Green light for GM foods?

Related tags Maize Gm

After months of political wranglings GM sweetcorn could be on the
supermarket shelves by the end of the year with the European
Commission poised to end the five year unofficial ban on
genetically modified foods, writes Lindsey Partos.

In Brussels next week Commission officials will decide whether to clear entry into the EU25 bloc of the GM maize Bt 11 produced by Swiss biotech firm Sygenta. A green light would mark the end to the de facto moratorium​ that has blocked new GM foods into Europe since 1998.

"At the May 19 meeting the Commission will discuss Bt11 and is expected to make a decision,"​ a spokesperson for the Commission tells FoodNavigator.com.
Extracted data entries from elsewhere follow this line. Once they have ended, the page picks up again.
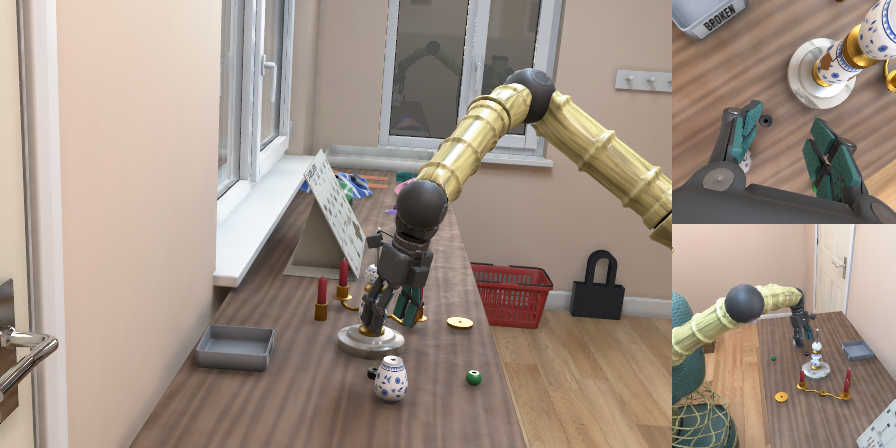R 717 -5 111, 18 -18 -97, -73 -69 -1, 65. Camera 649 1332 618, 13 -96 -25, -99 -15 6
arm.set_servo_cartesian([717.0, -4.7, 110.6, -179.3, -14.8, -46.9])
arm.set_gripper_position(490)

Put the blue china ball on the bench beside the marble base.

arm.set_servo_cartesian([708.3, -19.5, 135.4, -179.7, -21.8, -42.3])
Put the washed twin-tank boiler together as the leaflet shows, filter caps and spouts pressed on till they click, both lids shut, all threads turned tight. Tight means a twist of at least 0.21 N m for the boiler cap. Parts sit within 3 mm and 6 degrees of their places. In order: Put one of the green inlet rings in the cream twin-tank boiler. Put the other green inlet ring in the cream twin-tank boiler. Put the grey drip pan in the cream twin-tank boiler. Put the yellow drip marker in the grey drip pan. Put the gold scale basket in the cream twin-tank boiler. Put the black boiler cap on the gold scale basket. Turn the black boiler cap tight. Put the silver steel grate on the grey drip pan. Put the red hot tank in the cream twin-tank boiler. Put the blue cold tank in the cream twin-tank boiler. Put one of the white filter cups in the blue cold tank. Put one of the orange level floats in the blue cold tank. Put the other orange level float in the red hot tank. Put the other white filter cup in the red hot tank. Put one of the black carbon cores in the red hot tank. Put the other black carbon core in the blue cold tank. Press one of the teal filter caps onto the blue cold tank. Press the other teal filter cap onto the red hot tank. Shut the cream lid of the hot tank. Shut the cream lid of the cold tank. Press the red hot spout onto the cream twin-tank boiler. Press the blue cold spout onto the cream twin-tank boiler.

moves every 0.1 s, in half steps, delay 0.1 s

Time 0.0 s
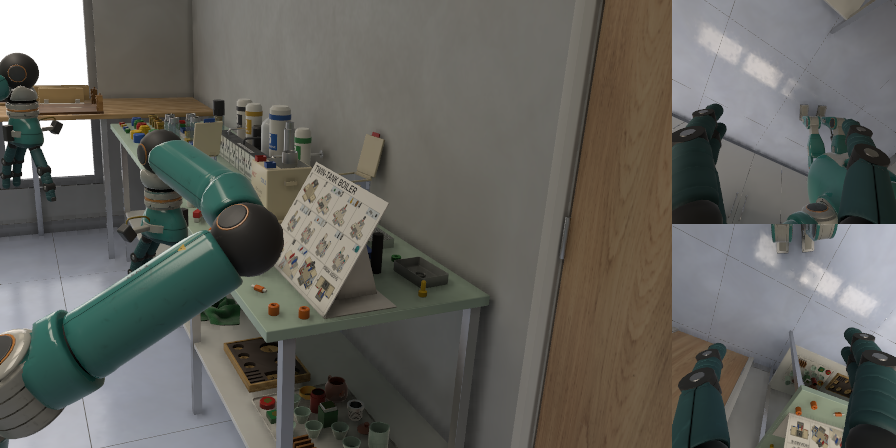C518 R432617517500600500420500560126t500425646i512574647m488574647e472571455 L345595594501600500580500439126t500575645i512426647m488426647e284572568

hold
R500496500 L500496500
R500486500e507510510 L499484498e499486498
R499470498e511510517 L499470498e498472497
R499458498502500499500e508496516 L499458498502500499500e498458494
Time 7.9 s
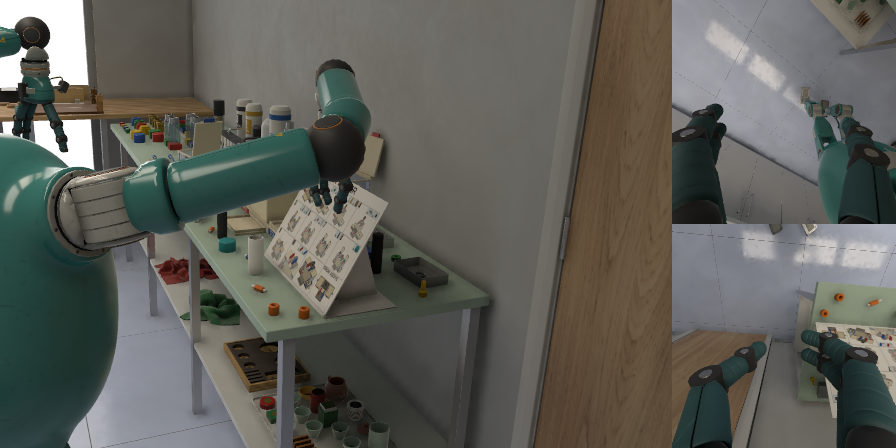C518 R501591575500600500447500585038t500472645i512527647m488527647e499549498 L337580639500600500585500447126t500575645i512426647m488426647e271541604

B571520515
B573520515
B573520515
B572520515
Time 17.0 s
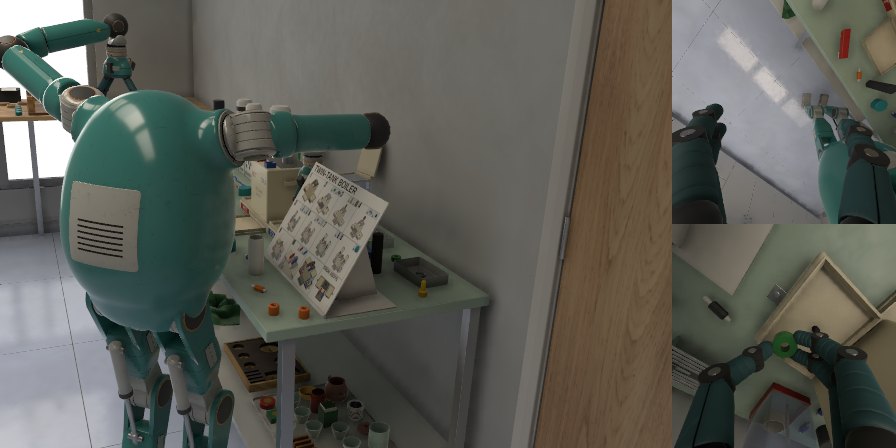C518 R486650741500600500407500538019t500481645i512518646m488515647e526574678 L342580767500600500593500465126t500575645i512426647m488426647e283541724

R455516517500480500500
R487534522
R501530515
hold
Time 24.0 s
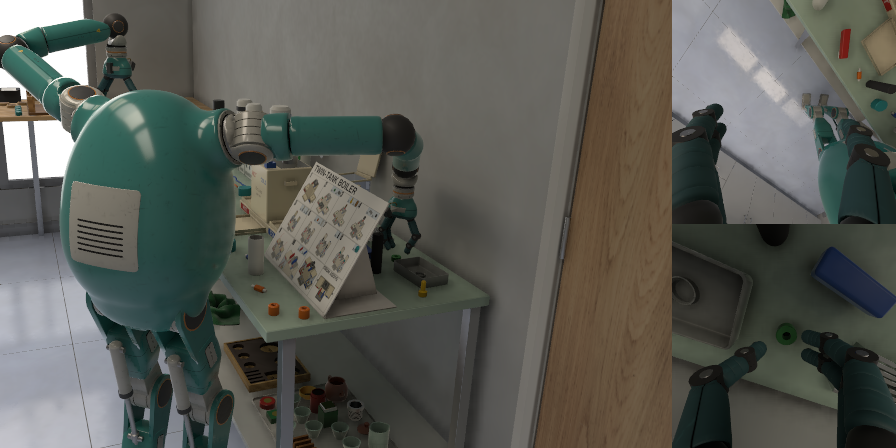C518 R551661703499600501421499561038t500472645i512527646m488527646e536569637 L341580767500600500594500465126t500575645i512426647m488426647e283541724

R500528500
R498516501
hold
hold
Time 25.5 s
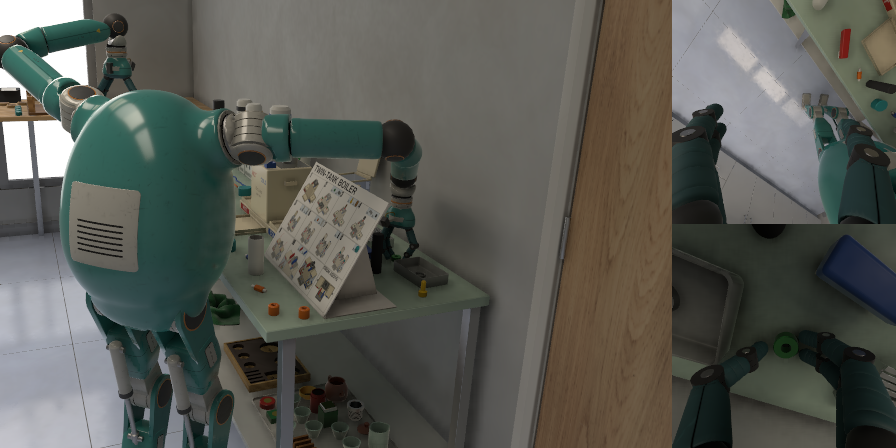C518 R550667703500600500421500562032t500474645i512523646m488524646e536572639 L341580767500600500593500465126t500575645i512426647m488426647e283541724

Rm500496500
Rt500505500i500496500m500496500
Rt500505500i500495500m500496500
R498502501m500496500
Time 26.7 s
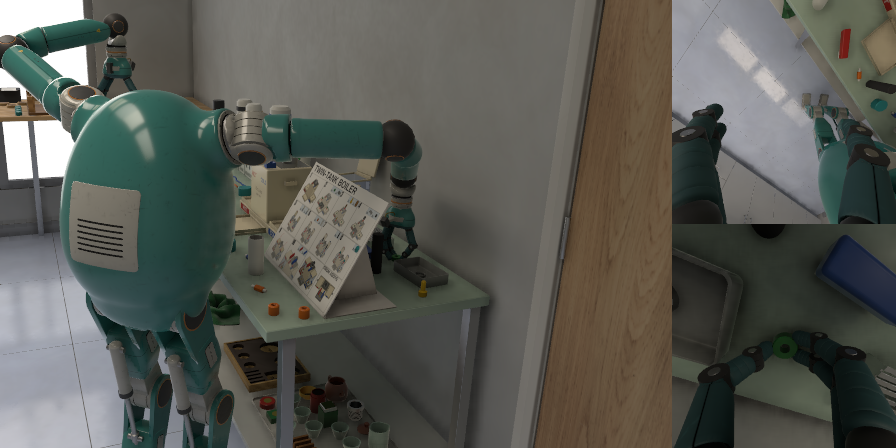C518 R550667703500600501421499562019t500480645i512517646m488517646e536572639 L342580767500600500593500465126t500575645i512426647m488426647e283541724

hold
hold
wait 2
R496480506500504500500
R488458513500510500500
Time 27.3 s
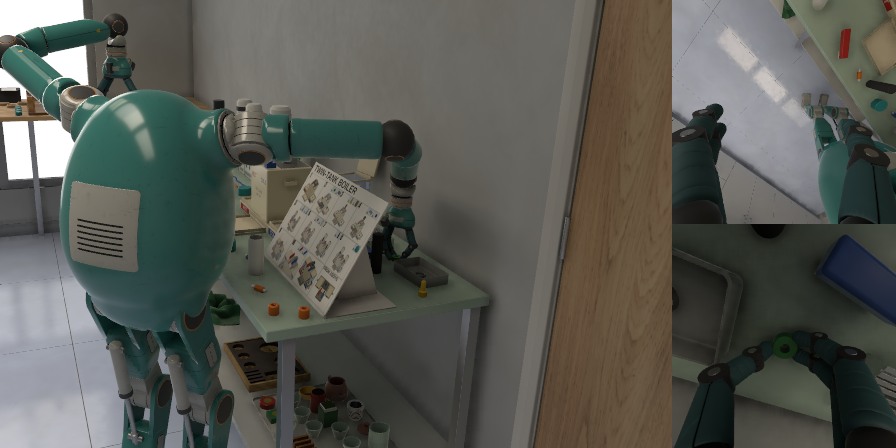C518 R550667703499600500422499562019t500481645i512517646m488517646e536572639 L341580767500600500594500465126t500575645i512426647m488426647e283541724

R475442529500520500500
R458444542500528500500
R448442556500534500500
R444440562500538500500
Tough new rules on the labelling of GM ingredients were enforced last month. By providing the consumer with the choice to buy GM foods or not, the strict new labelling laws have paved the way for Brussels to authorise new GM foodstuffs.

A controversial subject that has seen national states divided, last month EU15 agriculture ministers failed to reach a qualified majority on the biotech Bt 11 imports. But in the absence of a qualified majority under the 'Comitology procedure' the Commission is now free to carry Syngenta's GM maize to legal status. Widely anticipated to occur next Wednesday at the Commission meeting.

"It is difficult to predict exactly, but I would imagine this [approval for Bt11] will be before the Commission in late May or early June,"​ a Commission spokesperson told a news conference last month.

Critics view the Commission's determination to push through approval of the new GM crop as caving into pressure from the US. Home to a massive GM farming industry where the Bt11 crop is cultivated, the US has accused the EU's de facto moratorium on GM foods as an illegal barrier to trade, taking the issue to a World Trade Organisation panel.

Grown in the US and Canada since 1996, and authorised for food and feed in the EU since 1998, Syngenta's biotech maize BT 11 is resistant to the European corn borer (ECB) Ostrinia nubilalis​ and the herbicide phosphinothricin (PPT). Agronomists pitch losses caused by the ECB in the US and Canada- damage and control costs -at $1 billion each year.

Grown commercially in over 100 countries, global maize production is in the region of 590 million metric tonnes. While only a small amount of whole maize kernel is consumed by humans, maize oil is extracted from the germ of the maize kernel.

Maize is also a raw material in the manufacture of starch. A complex refining process converts the majority of this starch into sweeteners, syrups and fermentation products. Refined maize products, sweeteners, starch, and oil are abundant in processed foods such as breakfast cereals, dairy goods, and chewing gum.